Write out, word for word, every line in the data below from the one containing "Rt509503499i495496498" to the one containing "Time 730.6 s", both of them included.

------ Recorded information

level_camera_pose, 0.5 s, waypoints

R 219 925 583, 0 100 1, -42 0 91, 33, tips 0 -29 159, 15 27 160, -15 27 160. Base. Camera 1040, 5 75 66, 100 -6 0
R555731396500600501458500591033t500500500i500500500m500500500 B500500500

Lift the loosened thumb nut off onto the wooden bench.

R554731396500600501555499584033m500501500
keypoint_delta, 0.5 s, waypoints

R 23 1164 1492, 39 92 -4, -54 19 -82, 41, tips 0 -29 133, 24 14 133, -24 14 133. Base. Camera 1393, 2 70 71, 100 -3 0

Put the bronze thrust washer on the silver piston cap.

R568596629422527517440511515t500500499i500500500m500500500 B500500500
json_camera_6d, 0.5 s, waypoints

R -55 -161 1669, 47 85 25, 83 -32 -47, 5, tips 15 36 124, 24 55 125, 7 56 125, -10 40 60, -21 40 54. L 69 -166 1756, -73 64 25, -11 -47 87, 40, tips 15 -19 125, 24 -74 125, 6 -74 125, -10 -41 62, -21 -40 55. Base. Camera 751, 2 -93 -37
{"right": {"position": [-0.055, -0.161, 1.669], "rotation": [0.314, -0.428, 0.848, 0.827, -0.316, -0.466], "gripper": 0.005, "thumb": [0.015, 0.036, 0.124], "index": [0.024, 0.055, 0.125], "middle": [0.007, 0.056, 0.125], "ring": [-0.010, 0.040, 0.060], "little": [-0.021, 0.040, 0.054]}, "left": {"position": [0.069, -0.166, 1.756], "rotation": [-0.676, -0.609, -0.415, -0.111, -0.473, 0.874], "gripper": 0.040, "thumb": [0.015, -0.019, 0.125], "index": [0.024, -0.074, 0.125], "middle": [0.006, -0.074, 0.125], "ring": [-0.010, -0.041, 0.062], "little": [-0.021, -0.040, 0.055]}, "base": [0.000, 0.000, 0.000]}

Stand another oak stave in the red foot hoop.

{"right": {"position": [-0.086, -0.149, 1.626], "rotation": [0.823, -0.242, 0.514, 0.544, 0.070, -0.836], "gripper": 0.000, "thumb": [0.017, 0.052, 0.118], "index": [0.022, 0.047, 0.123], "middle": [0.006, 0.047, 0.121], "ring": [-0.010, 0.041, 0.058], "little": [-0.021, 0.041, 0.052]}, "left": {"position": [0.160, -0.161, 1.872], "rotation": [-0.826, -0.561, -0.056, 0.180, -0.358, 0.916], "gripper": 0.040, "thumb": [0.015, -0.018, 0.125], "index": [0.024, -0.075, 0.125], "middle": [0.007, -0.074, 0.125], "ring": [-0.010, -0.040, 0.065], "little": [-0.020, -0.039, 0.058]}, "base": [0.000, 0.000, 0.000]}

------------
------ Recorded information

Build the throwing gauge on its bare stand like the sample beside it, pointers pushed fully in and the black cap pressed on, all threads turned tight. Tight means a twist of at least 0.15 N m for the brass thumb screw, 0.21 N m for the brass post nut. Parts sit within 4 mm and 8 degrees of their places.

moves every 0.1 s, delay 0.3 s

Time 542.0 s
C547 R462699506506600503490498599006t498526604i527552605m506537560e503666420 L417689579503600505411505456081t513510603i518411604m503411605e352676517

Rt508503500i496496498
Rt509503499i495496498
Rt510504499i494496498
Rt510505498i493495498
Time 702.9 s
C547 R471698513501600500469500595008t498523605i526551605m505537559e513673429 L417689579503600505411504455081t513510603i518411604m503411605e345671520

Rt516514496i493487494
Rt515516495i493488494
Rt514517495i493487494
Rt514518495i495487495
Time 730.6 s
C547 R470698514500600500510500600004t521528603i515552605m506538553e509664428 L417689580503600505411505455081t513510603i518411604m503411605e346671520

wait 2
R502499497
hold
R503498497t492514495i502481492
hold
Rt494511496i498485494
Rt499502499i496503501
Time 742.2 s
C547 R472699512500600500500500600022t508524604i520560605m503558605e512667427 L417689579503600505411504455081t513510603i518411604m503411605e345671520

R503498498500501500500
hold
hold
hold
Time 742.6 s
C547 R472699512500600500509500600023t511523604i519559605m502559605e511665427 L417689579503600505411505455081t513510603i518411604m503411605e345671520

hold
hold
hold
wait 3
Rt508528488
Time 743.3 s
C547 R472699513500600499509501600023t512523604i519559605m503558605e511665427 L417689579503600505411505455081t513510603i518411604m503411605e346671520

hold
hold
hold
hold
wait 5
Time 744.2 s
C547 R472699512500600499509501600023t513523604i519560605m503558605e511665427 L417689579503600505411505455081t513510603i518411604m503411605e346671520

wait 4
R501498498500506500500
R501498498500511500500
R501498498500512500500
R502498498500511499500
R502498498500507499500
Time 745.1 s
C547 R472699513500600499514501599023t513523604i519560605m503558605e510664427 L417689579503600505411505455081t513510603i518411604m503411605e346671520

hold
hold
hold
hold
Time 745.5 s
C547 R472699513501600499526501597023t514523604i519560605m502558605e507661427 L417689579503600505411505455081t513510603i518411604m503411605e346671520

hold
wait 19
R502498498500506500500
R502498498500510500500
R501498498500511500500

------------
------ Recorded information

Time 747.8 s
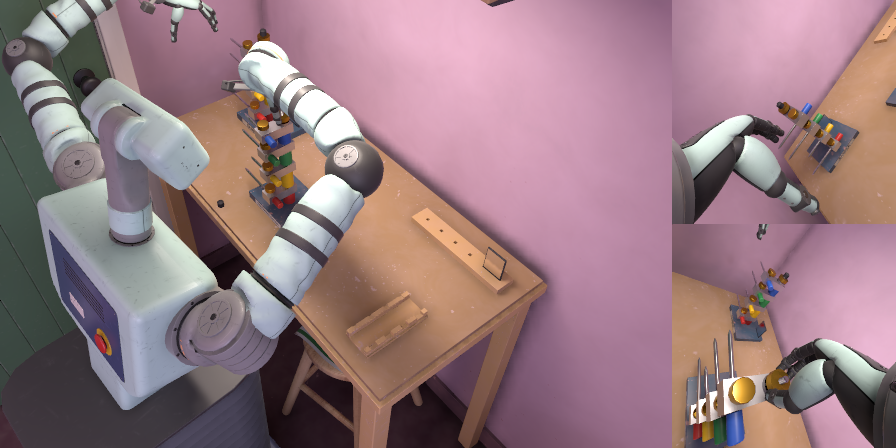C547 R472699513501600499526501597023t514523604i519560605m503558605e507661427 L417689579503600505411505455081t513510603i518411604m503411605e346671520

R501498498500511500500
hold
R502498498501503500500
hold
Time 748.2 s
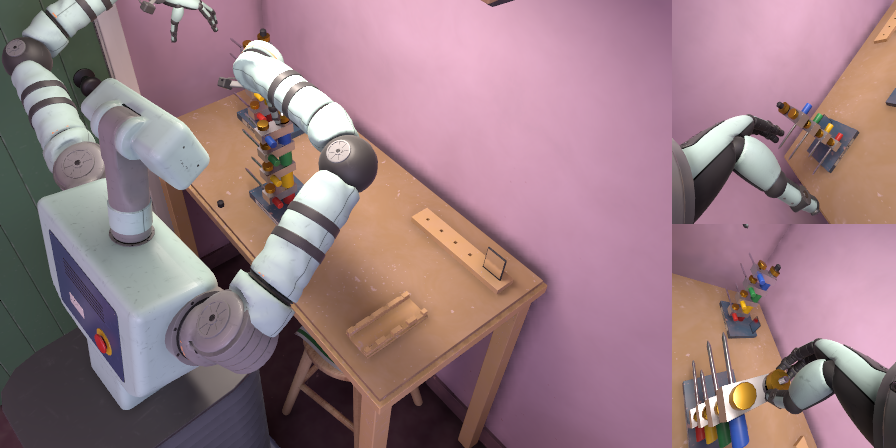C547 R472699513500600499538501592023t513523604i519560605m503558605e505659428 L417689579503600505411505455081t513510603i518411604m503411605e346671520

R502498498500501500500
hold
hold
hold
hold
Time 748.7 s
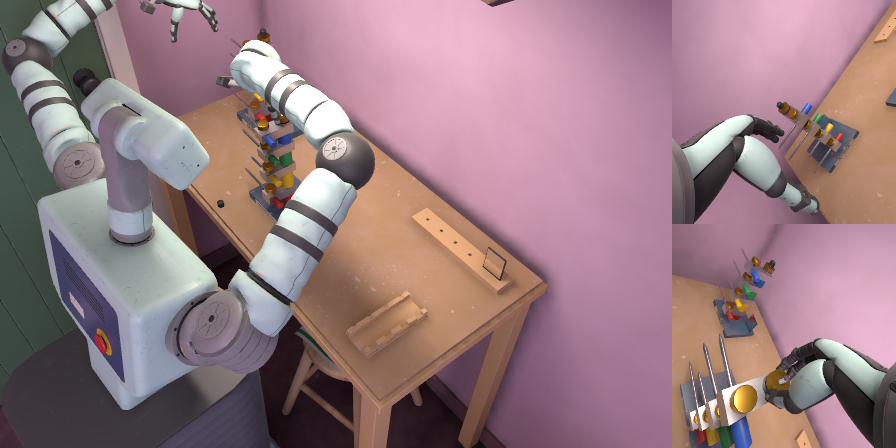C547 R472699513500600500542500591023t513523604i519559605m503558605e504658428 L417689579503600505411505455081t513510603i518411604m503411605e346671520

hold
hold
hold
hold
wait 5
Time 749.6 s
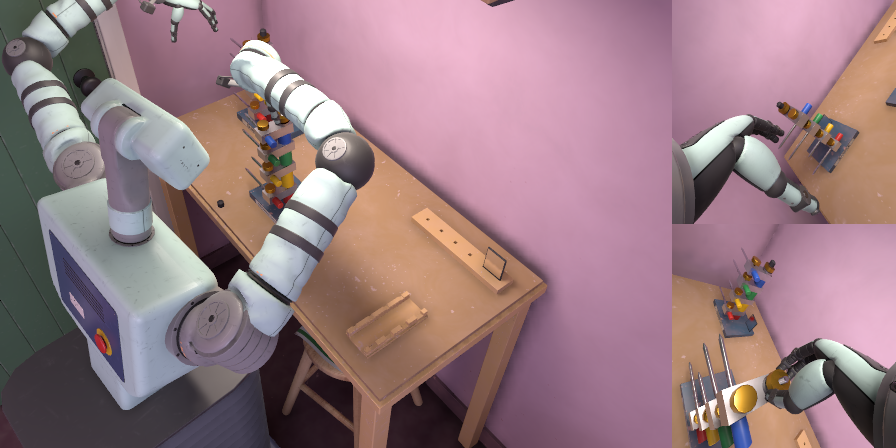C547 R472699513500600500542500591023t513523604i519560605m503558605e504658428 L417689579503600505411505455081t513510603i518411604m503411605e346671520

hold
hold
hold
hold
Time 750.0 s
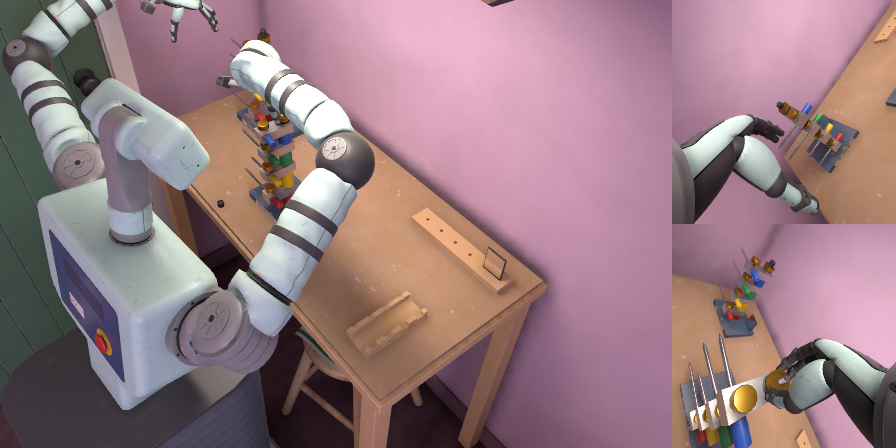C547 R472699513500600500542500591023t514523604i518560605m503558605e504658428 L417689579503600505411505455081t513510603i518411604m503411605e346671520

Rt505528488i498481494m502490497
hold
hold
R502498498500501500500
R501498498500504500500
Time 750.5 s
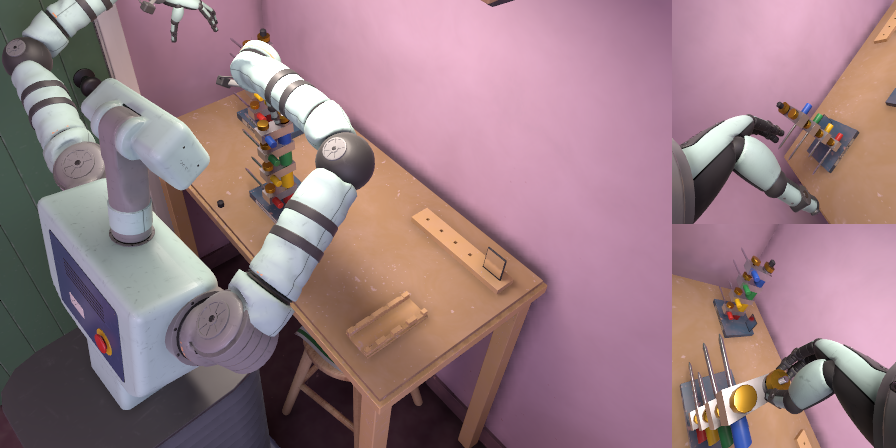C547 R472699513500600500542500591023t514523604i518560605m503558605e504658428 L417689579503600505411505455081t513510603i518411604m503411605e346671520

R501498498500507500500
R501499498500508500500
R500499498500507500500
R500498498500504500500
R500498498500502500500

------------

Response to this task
Rt509503499i495496498
Rt510504499i494496498
Rt510505498i493495498
Time 702.9 s
C547 R471698513501600500469500595008t498523605i526551605m505537559e513673429 L417689579503600505411504455081t513510603i518411604m503411605e345671520

Rt516514496i493487494
Rt515516495i493488494
Rt514517495i493487494
Rt514518495i495487495
Time 730.6 s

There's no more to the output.